Девушка настороженно погладила его по плечу.
— Ну, котик, чего случилось? Он не ответил.
— Чего киснешь, красавец?… Ох, какой хмурый. Сейчас мы тебя успокоим, — она потерлась голой грудью о его плечо, ее руки поползли вниз.
— Отстань! — заорал Гурвич, резко оттолкнув ее.
— Ты чего, совсем? — обиделась Наташка.
— Извини… У меня… У меня друг умер.
— Как умер?
— Отравился… Или отравили…
— Отравили?! — изумленно уставилась на него девушка.
— Да… Но это начало.
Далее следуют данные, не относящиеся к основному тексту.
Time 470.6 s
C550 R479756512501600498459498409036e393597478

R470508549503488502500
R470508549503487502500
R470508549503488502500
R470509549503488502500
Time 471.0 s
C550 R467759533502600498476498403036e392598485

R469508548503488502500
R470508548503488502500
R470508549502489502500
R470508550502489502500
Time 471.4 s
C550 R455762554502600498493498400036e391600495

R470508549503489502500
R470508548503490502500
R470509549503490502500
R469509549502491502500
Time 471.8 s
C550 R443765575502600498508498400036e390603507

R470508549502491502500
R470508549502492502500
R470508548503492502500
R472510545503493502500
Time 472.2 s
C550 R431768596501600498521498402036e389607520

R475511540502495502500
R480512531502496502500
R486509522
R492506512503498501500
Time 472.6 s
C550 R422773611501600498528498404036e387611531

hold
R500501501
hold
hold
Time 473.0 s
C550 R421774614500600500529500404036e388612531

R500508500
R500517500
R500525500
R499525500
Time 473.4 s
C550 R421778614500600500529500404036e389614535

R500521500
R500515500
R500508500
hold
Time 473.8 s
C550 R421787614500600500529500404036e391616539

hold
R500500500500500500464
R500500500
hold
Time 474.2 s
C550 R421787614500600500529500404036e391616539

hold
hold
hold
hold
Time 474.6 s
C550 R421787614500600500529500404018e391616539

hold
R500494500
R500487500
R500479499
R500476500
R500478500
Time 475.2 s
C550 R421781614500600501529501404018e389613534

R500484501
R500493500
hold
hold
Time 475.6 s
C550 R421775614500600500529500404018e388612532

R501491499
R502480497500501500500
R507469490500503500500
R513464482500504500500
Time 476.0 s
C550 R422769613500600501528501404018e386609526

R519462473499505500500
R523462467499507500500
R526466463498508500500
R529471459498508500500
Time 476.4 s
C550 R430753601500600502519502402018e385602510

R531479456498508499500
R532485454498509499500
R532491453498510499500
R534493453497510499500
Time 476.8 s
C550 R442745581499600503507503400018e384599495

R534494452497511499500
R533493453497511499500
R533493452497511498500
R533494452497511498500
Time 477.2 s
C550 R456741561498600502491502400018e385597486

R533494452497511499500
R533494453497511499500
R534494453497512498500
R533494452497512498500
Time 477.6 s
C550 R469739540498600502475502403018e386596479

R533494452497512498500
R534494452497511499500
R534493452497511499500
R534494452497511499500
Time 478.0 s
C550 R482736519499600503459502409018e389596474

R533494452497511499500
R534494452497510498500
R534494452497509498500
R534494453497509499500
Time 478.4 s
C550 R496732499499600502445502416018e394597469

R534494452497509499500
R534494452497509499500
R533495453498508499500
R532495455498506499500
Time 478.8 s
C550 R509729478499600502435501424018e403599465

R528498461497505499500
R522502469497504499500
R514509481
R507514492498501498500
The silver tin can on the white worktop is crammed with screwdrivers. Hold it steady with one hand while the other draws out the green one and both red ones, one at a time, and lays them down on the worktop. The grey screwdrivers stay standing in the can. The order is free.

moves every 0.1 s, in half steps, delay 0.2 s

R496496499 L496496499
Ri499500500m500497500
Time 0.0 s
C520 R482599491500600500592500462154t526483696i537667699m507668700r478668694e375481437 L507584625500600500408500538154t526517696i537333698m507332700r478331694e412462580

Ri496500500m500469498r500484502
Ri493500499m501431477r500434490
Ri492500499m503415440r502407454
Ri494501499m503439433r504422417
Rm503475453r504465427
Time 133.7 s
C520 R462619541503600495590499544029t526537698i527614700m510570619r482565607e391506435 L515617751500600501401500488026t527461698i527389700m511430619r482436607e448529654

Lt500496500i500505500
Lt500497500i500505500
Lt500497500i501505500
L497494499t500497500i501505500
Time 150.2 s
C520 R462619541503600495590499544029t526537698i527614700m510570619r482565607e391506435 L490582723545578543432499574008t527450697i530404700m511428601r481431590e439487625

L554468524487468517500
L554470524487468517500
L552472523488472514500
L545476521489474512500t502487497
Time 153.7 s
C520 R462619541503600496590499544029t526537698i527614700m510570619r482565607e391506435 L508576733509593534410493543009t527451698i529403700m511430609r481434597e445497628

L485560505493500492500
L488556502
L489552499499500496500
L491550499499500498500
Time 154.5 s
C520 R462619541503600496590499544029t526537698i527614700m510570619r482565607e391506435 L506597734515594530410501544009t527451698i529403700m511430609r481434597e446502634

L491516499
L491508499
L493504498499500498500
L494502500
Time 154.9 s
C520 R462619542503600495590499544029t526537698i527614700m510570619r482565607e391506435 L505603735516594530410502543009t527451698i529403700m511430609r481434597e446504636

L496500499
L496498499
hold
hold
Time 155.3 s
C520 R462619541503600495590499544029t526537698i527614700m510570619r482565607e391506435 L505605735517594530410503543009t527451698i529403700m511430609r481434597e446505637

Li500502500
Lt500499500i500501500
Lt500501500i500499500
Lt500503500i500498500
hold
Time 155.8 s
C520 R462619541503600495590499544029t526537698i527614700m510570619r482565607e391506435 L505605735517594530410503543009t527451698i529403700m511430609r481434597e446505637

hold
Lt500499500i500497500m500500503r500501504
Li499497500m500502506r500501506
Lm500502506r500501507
Всех нас перебьют… Я как чувствовал…
Он начал одеваться.
— Надо ехать… Надо…
Девушка смотрела на него, как на психа…
— Извини, крошка, — застегнув рубашку, кинул он ей. — Пока.
Он вышел из бани, согнувшись от удара мокрого снега. С утра зарядил этот снег, будь он неладен. И тучи — низкие, давящие. Куда подевалось вчерашнее солнце?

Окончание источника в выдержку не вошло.